“Looking to Listen at the Cocktail Party” is Google’s “deep learning audio-visual model for isolating a single speech signal from a mixture of sounds such as other voices and background noise,” as reported on the Google Research blog.
In this work, we are able to computationally produce videos in which speech of specific people is enhanced while all other sounds are suppressed. Our method works on ordinary videos with a single audio track, and all that is required from the user is to select the face of the person in the video they want to hear, or to have such a person be selected algorithmically based on context. We believe this capability can have a wide range of applications, from speech enhancement and recognition in videos, through video conferencing, to improved hearing aids, especially in situations where there are multiple people speaking.

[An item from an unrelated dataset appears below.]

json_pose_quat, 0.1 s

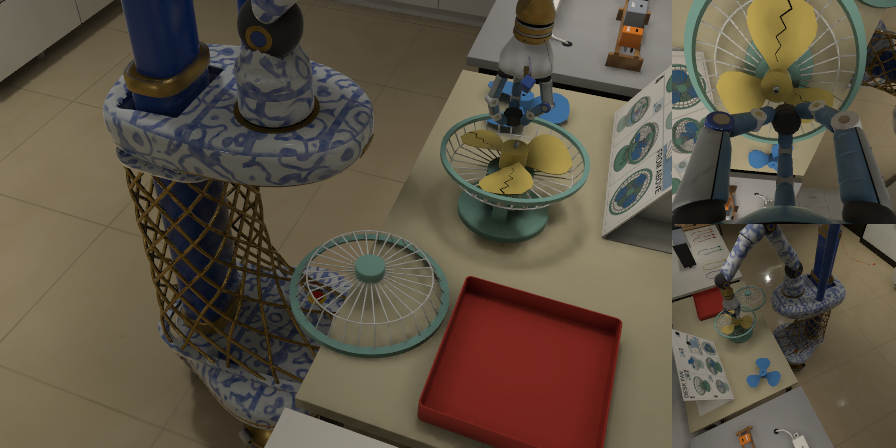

Meanwhile, “local law enforcement in China used facial recognition to recognize and arrest a man in a crowd of 60,000 people,” Mic reported.
Facial recognition technology is huge in China. Cross the street improperly, for example, and facial recognition tech will text you with a fine. As Maya Wang, a researcher at Human Rights Watch, pointed out to the Washington Post, China’s “complete lack of effective privacy protections” coupled with targeting individuals viewed as “politically threatening” is what sets it apart. According to the Atlantic, China’s facial recognition-powered surveillance coupled with the upcoming social credit system could lead to omniscience.